Call graph: calls 1 internal fn (prune_old_extension_resources_with_now); 1 external calls (now).
prune_old_extension_resources_with_now13–88 ↗
async fn prune_old_extension_resources_with_now(memory_root: &Path, now: DateTime<Utc>)
Purpose: This function does the actual pruning work. It scans extension resource folders, identifies timestamped Markdown files that are older than the allowed retention period, and deletes them.
Data flow: It receives a memory root folder and a specific 'now' time. From that, it calculates a cutoff date, finds the extensions directory, walks through extension folders, checks for instructions.md, opens each resources folder, filters for Markdown files, extracts each file's timestamp, and removes files whose timestamp is too old. It changes the filesystem by deleting expired files, and it logs warnings when it cannot read or remove something important.
Call relations: The public prune_old_extension_resources function calls this after choosing the current time. During the scan, this function asks memory_extensions_root where extension data lives, uses filesystem calls to read directories and delete files, and calls resource_timestamp whenever it needs to turn a resource filename into a date it can compare.
Call graph: calls 1 internal fn (resource_timestamp); called by 1 (prune_old_extension_resources); 6 external calls (days, memory_extensions_root, read_dir, remove_file, try_exists, warn!).
resource_timestamp90–96 ↗
fn resource_timestamp(file_name: &str) -> Option<DateTime<Utc>>
Purpose: This helper reads the timestamp embedded at the start of a resource filename.
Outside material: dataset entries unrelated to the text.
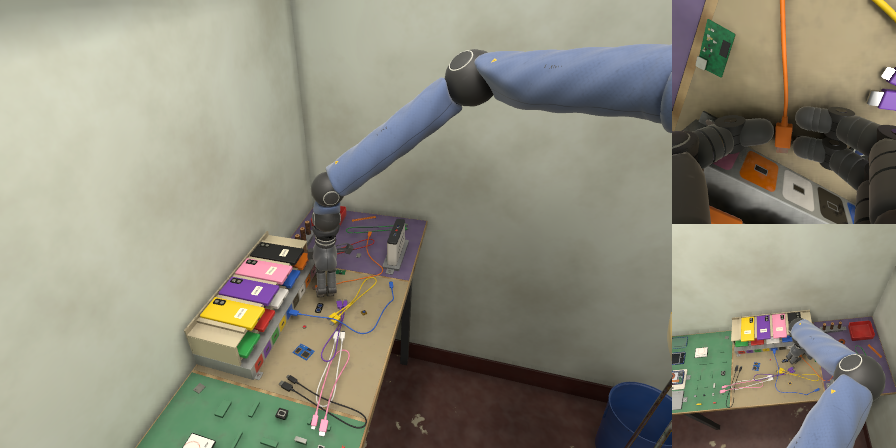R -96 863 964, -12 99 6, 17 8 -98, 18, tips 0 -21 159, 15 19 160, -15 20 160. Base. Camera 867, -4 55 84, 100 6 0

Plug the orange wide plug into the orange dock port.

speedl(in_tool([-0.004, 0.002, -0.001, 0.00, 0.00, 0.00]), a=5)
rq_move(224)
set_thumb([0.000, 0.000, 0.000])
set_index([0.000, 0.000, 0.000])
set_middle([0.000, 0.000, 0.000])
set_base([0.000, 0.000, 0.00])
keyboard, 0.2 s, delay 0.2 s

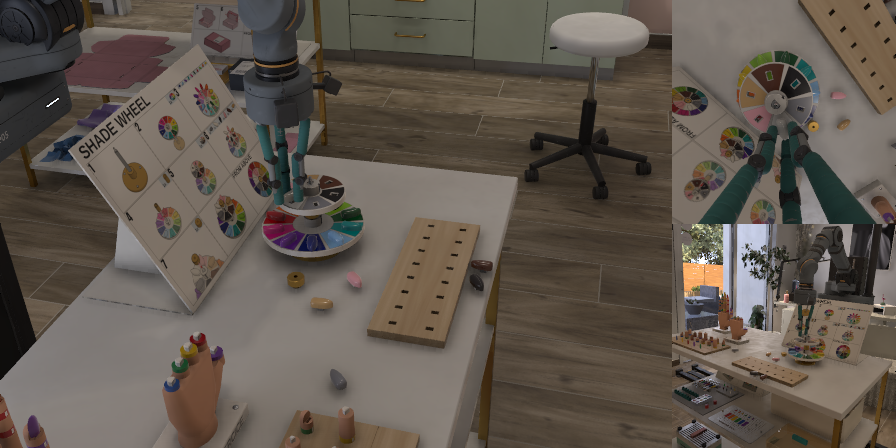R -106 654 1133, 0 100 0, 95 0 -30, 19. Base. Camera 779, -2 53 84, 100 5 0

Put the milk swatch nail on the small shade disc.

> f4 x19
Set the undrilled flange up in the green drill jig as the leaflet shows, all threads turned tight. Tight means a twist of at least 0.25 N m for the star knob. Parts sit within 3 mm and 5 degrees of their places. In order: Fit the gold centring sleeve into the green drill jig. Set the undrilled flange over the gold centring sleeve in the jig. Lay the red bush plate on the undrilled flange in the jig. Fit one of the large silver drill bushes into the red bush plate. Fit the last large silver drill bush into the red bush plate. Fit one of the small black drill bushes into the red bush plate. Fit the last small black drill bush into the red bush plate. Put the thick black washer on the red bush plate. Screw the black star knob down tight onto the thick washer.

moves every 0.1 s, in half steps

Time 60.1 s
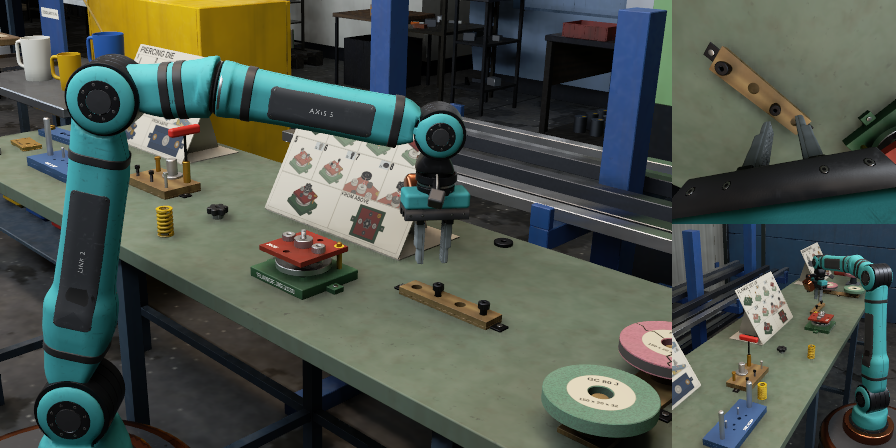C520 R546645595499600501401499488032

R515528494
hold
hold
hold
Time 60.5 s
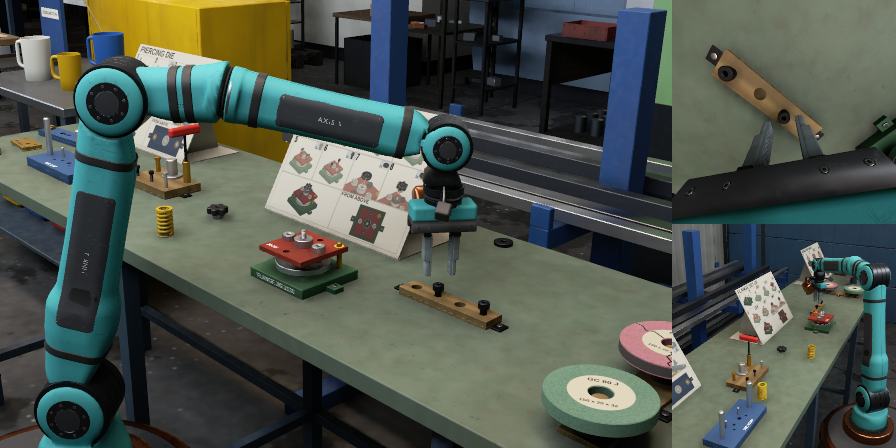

It turns that filename prefix into a UTC date and time so the pruning code can decide whether the file is expired.
Data flow: It receives a filename as text. It takes the first 19 characters, tries to parse them using the expected timestamp format, and wraps the result as a UTC time. If the filename is too short or the timestamp does not match the expected format, it returns nothing.
Call relations: prune_old_extension_resources_with_now calls this for each candidate Markdown resource file. If this helper returns a timestamp, the pruning function compares it to the cutoff date; if it returns nothing, the file is skipped because its age cannot be trusted.
Call graph: called by 1 (prune_old_extension_resources_with_now); 2 external calls (from_naive_utc_and_offset, parse_from_str).